In the meantime you can try my ollama proxy :) It can be configured to fire up multiple ollama services, then you can also define users with keys to access the service and it balances the loads between the instances of ollama with multiple queues.

@ParisNeo Do you have a link for me please? Also how does that works from an architectur point of view? I guessing sticky-session, so people usng this wont get mixed up and have a english cooking recipe with c++ snippets and german dictionaries in there right?

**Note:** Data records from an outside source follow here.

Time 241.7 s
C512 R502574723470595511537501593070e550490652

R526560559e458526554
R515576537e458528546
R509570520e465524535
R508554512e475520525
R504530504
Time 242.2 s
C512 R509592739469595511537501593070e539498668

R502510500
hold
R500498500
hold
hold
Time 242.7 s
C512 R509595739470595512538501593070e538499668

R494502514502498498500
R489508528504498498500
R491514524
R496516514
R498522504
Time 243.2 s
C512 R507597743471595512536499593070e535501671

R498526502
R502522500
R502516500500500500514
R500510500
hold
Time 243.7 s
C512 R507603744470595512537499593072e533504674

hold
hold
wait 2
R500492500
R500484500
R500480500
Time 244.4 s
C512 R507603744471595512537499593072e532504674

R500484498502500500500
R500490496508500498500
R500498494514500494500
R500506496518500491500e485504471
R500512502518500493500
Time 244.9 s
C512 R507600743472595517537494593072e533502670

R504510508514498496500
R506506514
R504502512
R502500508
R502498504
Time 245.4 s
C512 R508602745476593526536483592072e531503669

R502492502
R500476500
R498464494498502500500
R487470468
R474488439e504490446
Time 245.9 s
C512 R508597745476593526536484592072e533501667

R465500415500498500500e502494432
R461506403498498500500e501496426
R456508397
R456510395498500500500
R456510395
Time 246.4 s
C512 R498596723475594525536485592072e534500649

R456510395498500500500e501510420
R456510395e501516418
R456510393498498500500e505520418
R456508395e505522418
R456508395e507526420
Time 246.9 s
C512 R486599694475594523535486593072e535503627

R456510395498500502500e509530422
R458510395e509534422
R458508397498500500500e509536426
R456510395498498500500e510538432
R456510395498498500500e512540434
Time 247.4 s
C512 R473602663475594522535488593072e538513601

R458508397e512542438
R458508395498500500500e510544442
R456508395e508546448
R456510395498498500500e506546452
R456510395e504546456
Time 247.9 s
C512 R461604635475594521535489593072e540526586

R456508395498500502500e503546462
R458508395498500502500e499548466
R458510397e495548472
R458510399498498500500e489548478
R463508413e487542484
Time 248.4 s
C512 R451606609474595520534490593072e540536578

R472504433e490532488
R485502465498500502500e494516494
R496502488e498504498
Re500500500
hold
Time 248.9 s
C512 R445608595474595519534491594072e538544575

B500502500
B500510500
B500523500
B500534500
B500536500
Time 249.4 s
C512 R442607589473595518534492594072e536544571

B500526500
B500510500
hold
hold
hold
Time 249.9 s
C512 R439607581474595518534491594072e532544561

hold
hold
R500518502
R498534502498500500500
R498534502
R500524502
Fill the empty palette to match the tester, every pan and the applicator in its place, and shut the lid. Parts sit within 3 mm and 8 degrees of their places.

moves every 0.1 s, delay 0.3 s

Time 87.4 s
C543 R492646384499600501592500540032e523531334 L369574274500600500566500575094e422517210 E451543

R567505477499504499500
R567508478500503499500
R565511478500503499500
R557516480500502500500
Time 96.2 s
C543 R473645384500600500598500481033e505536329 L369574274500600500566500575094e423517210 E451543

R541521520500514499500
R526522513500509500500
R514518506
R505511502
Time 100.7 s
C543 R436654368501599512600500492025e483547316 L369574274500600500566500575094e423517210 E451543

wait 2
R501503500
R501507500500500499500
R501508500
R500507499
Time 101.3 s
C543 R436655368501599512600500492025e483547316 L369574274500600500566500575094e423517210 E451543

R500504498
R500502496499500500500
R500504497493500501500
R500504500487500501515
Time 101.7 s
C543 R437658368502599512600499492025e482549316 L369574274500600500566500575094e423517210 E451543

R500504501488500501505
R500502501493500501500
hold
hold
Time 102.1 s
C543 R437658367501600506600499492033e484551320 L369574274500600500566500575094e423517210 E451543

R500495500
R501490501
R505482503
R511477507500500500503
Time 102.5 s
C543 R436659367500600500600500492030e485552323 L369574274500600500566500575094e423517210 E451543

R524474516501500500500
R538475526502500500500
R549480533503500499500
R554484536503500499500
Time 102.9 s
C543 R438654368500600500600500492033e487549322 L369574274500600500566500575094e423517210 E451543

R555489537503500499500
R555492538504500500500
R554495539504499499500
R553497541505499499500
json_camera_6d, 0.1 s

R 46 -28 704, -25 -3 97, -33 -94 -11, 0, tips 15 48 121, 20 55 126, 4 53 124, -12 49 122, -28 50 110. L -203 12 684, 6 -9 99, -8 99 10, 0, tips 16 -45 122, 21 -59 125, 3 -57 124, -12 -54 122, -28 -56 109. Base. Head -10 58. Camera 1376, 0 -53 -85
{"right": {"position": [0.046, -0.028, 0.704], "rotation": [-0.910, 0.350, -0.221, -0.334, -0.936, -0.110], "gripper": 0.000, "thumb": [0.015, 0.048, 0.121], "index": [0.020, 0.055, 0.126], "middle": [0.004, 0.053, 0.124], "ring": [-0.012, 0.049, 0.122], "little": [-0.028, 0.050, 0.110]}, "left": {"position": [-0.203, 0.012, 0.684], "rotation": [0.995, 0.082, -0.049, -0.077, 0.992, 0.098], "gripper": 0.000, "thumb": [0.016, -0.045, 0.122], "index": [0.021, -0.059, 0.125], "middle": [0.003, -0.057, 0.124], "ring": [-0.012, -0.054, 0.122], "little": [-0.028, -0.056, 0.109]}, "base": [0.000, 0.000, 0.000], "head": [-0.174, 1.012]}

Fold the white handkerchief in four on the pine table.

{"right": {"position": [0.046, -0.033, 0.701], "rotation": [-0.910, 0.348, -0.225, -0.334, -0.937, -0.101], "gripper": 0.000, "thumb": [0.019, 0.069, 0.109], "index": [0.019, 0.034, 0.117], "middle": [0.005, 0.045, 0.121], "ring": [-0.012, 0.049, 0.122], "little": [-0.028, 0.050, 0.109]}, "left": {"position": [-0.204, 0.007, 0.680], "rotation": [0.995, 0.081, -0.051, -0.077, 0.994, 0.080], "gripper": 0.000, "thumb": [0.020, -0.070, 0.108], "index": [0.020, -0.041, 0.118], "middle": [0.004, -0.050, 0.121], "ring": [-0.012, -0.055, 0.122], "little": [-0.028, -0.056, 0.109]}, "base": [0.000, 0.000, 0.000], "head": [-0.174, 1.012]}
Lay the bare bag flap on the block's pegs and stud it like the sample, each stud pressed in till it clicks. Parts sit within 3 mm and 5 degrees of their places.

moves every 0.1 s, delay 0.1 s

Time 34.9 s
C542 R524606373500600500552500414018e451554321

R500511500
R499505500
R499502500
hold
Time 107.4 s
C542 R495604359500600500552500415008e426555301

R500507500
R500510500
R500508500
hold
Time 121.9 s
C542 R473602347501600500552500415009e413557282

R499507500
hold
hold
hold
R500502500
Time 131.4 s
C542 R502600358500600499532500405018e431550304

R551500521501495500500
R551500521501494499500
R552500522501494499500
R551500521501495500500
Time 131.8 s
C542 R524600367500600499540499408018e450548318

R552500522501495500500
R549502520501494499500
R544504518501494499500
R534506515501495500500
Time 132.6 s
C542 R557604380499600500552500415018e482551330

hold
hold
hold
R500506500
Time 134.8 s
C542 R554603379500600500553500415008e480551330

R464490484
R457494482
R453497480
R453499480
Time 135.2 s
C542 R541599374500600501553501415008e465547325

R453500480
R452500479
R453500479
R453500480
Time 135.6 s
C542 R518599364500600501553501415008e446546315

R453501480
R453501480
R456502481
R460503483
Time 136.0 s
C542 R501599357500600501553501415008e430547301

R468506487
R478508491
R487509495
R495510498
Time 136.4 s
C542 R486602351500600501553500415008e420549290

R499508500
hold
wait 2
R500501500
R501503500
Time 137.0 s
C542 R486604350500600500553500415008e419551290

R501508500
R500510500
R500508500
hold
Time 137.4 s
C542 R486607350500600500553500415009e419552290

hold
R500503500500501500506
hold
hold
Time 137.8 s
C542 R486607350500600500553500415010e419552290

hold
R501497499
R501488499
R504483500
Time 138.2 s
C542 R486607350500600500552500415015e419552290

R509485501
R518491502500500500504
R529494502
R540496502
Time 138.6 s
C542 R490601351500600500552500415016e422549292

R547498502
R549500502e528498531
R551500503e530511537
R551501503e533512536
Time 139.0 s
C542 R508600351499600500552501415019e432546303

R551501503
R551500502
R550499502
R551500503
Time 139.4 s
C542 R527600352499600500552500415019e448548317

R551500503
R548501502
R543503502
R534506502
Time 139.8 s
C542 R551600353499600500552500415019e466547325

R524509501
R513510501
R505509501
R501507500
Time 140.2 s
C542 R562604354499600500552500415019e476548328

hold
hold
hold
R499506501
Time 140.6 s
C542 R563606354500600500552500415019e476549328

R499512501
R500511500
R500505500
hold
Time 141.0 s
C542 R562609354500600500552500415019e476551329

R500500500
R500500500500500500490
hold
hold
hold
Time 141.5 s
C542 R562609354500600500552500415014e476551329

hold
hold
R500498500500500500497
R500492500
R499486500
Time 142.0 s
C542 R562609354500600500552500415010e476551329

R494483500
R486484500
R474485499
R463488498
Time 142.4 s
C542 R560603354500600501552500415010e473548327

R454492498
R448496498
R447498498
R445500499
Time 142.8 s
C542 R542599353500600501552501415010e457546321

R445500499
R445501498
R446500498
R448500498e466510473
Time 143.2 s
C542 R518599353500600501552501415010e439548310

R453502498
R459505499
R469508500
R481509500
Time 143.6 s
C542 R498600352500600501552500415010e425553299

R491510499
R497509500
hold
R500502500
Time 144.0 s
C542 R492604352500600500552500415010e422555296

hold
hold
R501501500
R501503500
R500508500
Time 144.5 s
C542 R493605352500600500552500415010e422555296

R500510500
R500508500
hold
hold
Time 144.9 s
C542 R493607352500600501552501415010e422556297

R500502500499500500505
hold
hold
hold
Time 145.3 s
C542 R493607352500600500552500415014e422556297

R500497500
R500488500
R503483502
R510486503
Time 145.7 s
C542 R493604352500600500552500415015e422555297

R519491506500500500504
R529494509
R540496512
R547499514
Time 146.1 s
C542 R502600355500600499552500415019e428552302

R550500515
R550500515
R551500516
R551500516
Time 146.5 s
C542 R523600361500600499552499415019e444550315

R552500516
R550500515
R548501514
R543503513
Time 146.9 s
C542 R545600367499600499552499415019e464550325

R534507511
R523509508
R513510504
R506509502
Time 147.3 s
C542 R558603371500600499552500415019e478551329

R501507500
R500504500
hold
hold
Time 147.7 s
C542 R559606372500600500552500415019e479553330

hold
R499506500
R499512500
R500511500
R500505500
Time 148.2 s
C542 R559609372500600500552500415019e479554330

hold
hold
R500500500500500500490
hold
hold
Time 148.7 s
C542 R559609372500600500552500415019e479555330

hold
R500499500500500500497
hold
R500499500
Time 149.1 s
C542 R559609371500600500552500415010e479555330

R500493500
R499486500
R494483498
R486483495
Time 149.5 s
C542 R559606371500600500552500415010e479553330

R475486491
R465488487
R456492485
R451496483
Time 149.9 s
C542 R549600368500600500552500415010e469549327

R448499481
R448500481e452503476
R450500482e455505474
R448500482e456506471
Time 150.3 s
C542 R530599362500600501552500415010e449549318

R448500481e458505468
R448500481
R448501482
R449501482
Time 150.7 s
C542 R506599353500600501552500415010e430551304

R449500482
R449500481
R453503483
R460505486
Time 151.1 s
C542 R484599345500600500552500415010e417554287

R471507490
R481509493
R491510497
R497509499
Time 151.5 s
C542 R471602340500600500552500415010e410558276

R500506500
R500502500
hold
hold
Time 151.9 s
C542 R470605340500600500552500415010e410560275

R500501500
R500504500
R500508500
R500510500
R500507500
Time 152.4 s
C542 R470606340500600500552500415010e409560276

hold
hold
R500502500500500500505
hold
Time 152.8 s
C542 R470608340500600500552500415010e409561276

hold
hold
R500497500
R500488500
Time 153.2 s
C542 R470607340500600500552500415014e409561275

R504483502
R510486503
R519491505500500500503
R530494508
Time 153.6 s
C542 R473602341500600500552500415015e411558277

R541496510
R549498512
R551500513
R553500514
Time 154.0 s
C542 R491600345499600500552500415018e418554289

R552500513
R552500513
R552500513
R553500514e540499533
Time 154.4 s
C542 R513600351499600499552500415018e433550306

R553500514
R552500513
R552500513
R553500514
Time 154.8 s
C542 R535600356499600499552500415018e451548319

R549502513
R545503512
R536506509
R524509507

Hi, sorry I was very very buzy lately and had no time to look at the github messages.
The proxy server can be found here:
https://github.com/ParisNeo/ollama_proxy_server

It has also an optional security to allow you to have a users base with a personal key for each user.
The architecture is simple:
You specify multiple ollama instances viewable only on the server side each one has a different port number, then the proxy manages both the authentication of the users, the logging of their access, and distribution of the users over multiple queues.
Each queue is behind one instance of ollama and the proxy will always put you in the least filled queue.
So if you run 4 ollama instances, you can simultaniously serve 4 users and the others will be queued.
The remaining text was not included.